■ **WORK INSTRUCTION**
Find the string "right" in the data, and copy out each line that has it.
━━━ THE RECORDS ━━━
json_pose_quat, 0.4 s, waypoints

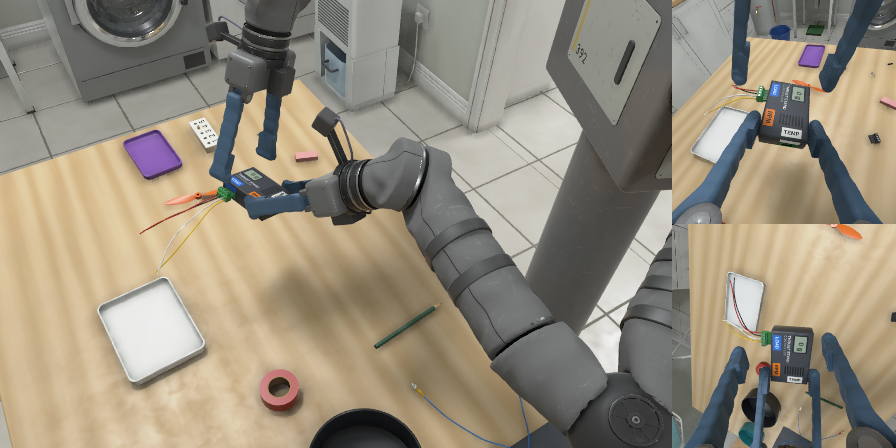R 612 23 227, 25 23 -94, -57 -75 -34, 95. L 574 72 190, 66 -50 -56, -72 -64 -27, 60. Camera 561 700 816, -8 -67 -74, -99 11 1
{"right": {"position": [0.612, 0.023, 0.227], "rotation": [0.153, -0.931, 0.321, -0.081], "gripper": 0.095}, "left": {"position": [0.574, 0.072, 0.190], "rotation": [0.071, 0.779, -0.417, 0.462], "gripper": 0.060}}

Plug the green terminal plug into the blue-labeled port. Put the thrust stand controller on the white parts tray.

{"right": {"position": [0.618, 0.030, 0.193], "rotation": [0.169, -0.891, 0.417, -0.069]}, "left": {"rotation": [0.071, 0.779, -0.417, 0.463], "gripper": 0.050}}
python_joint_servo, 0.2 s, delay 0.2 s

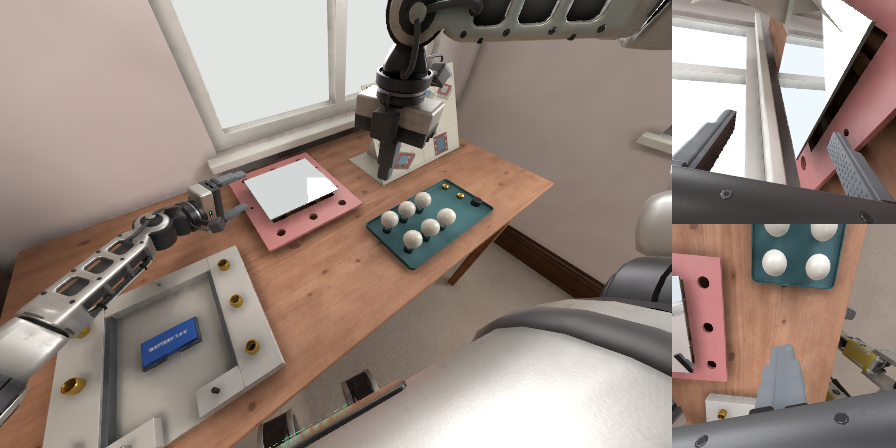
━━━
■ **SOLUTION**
{"right": {"position": [0.612, 0.023, 0.227], "rotation": [0.153, -0.931, 0.321, -0.081], "gripper": 0.095}, "left": {"position": [0.574, 0.072, 0.190], "rotation": [0.071, 0.779, -0.417, 0.462], "gripper": 0.060}}
{"right": {"position": [0.618, 0.030, 0.193], "rotation": [0.169, -0.891, 0.417, -0.069]}, "left": {"rotation": [0.071, 0.779, -0.417, 0.463], "gripper": 0.050}}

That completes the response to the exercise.